I have input data which is a categorical time categorical series (uniformly timed, i.e., t2-t1 = t3-t2), obtained from multiple sensor readings (even though the readings might be a number, I use discretize it to turn the time series into a categorical one. It looks like this:

Time S1 S2 S3 S4 S5
--------------------
t0 a c e f g
t1 a c e f g
t2 a d e f h
t3 b d e f g
...

A user selects the sensors that he/she is interested in. So, if the user selects S1, S2, S3, S5, the input becomes

Time S1 S2 S3 S5
-----------------
t0 a c e g
t1 a c e g
t2 a d e h
t3 b d e g
..

AND I horizontally trace the input (so basically put the rows one after the other) and turn the input into a big single string (I was initially hoping to use the Voting Expert algorithm of Cohen and Adams, that's why. An unsupervised way to segment the text and propose them to a subject matter expert, or might even creating a Markov-chain).

So, the input becomes:

Si = acegacegadehadehbdeg....

Then, I place a size 4 (because the number of selected sensors or the number of columns) at the beginning of the text and if the pattern repeats itself in the text it expands by 4 (Again for this example) and add the pattern to repetitive pattern set. If not, the start of the window moves by 4 (so the next row in the original format) and do the same check. I assume the longest pattern can be as big as the half of the input string as it has to repeat itself at least once.

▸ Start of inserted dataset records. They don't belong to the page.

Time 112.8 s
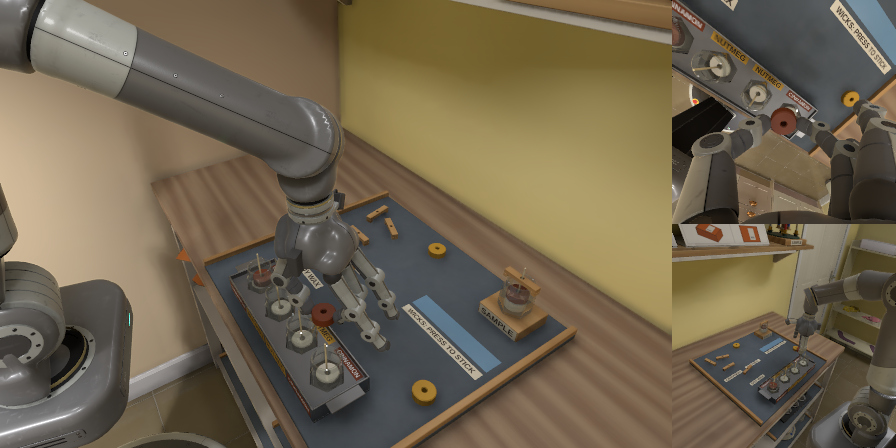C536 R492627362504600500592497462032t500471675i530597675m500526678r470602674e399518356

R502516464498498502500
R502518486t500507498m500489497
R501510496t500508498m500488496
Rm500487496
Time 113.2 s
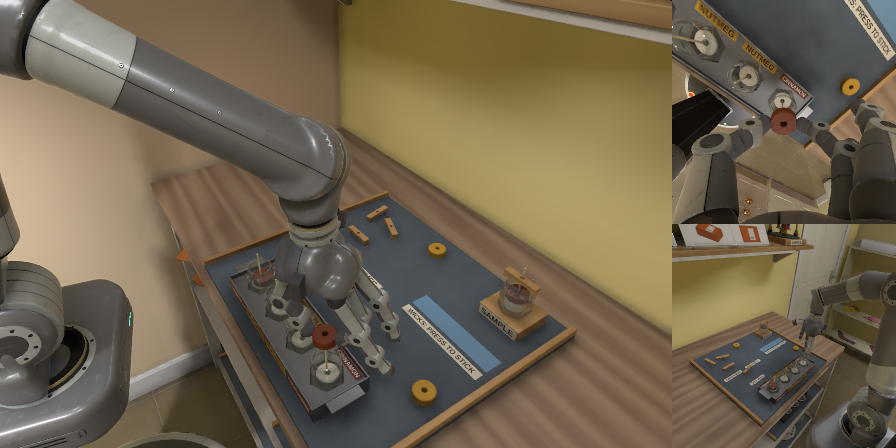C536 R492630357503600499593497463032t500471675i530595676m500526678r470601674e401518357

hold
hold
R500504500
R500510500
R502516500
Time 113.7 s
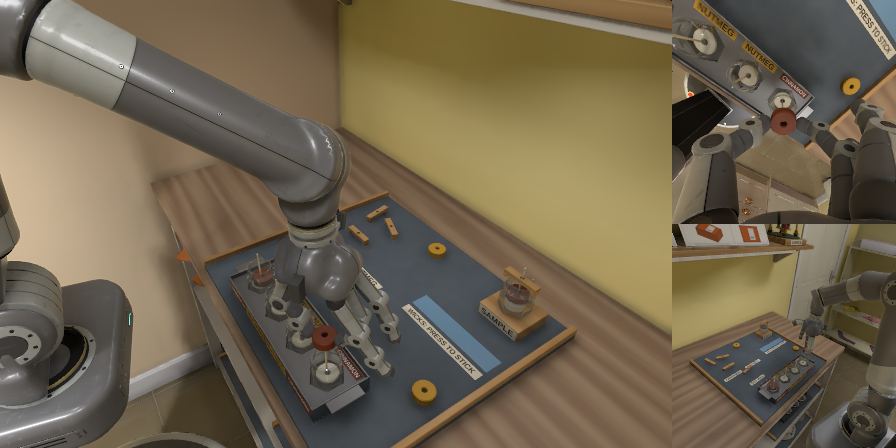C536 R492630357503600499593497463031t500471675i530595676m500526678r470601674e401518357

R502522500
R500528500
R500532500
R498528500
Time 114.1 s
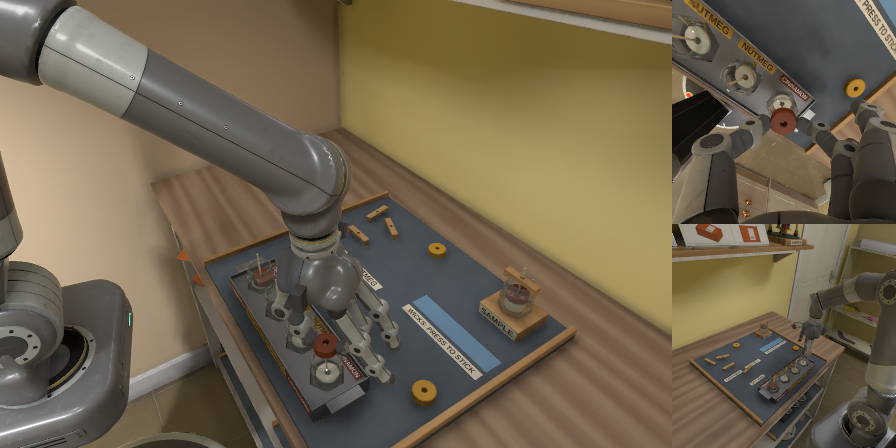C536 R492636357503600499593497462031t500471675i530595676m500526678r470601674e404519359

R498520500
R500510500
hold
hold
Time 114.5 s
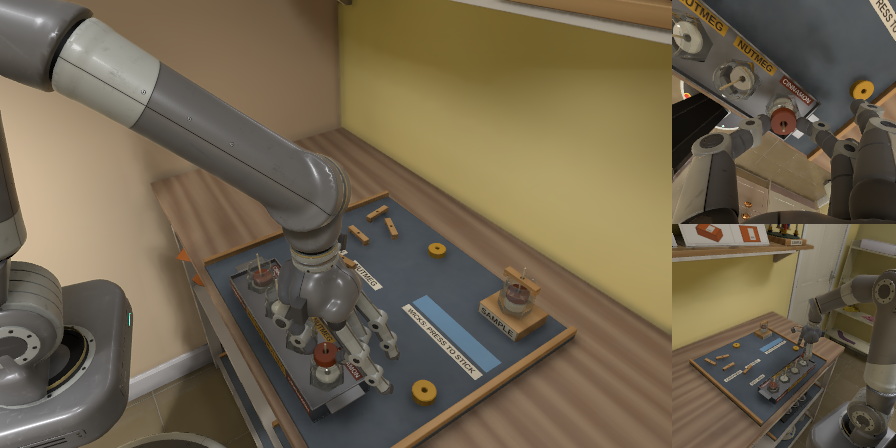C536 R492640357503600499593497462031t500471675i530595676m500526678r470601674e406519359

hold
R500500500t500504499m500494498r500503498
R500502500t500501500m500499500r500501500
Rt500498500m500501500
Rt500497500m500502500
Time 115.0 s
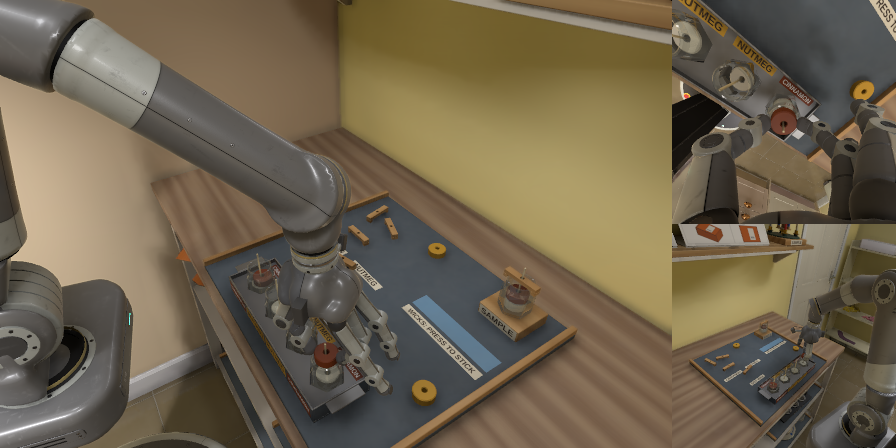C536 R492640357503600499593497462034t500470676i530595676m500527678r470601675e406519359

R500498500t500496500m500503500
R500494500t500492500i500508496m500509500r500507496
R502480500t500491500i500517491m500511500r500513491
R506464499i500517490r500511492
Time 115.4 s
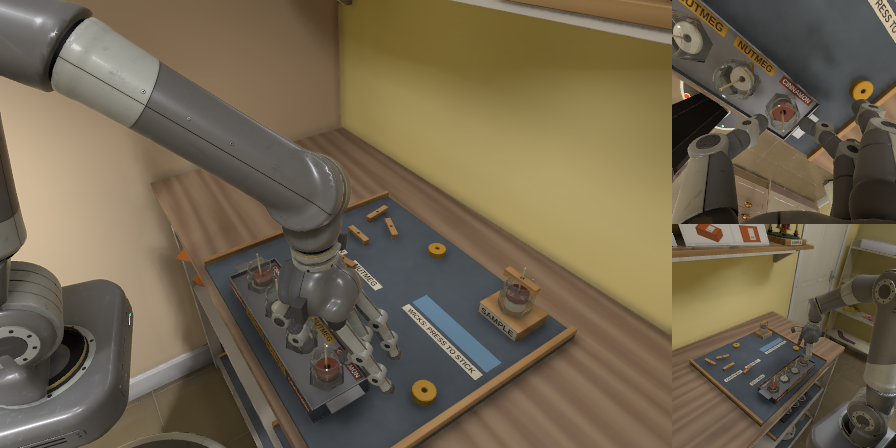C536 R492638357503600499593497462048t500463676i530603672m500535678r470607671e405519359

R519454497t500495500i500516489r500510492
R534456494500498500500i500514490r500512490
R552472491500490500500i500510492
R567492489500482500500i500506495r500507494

E.g. Si = |aceg|acegadehadehbdeg --> does aceg exist in Si?
Yes. Then, window size +=1. Found rep pattern = {aceg}
Si = |acegaceg|adehadehbdeg
...

And I create a prefix tree (trie)...This is a pretty common approach so, so far nothing special. Plus, as you can imagine, this is a pretty expensive thing to do without a lower or upper boundary for the window size. A lot of overlapping patterns are found by the algorithm too.

The goal is to find a way to make an elimination (maybe by a distance measure etc.). In Voting Expert Alg, it checks the inner and boundary entropy, etc.

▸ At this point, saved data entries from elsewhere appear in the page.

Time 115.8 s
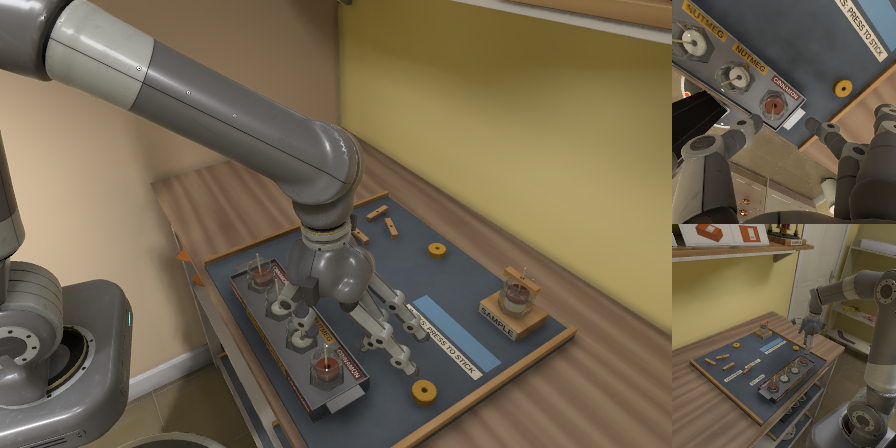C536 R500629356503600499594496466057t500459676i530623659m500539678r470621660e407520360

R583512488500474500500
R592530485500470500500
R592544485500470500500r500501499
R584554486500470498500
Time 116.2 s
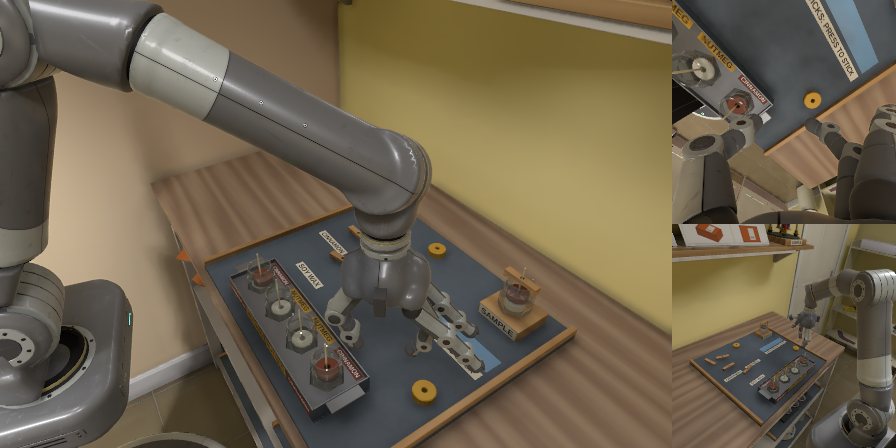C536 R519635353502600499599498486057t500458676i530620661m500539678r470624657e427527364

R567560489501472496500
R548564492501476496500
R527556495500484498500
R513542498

However, I'm curious about what kind of algorithms I can use within SMPF to do what I want to do?

I'm not a data scientist per se so I really appreciate a direction.

KR,

Charles

Options: ReplyQuote
Re: Looking for an algorithm to segment multivariate categorical time series
Posted by: Charles
Date: January 06, 2020 12:25AM

In addition to the above question, what would be the pros and cons of:

1) Keeping the data as it is and applying episode mining techniques?
2) Or trying to apply sequential pattern mining algorithms? However, I guess that requires the long sequence data to be converted into an itemset data?. Is that necessary or can a sequential pattern mining algorithm be directly applied to a long single sequence?
3) any other way mining task (clustering) could be beneficial? Although, the paper of Eamonn Keogh Jessica Lin suggests it's meaningless to cluster subsequences.

I feel like the options are there but I am not sure which direction is a way to move forward with my type of data and my goal of discovering frequent patterns to form Markov Chains for subject matter experts to re-study systems.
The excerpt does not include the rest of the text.